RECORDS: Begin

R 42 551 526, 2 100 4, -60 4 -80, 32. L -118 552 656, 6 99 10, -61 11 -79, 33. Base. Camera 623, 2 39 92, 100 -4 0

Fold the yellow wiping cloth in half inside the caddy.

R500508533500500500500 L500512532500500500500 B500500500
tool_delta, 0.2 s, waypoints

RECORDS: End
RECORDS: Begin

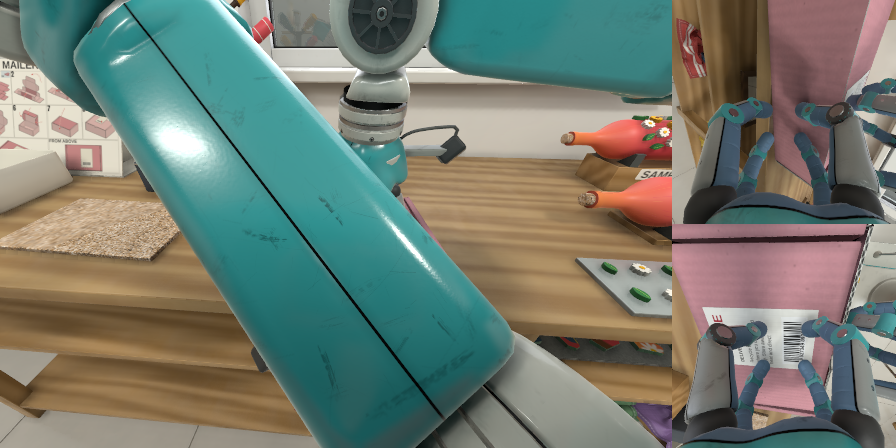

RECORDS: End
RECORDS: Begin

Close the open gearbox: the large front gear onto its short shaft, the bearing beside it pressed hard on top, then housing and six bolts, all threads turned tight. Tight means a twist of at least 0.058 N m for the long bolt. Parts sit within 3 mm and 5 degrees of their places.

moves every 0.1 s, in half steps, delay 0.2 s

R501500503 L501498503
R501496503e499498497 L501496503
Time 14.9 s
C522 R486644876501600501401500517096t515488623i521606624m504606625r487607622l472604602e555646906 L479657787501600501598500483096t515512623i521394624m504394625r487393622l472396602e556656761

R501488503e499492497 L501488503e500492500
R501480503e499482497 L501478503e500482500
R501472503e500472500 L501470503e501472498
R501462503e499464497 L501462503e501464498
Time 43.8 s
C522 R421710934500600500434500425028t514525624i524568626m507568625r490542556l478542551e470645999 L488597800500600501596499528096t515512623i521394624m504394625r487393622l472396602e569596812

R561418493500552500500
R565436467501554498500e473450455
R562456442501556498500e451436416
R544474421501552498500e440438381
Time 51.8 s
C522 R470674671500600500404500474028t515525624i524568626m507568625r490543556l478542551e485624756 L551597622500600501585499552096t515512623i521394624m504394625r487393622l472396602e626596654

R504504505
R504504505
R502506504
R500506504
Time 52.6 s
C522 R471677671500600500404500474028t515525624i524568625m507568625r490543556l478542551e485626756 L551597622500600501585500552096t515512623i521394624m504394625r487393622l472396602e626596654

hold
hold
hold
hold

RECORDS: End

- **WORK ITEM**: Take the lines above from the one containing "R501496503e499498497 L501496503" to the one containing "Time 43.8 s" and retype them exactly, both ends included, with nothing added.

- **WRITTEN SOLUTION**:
R501496503e499498497 L501496503
Time 14.9 s
C522 R486644876501600501401500517096t515488623i521606624m504606625r487607622l472604602e555646906 L479657787501600501598500483096t515512623i521394624m504394625r487393622l472396602e556656761

R501488503e499492497 L501488503e500492500
R501480503e499482497 L501478503e500482500
R501472503e500472500 L501470503e501472498
R501462503e499464497 L501462503e501464498
Time 43.8 s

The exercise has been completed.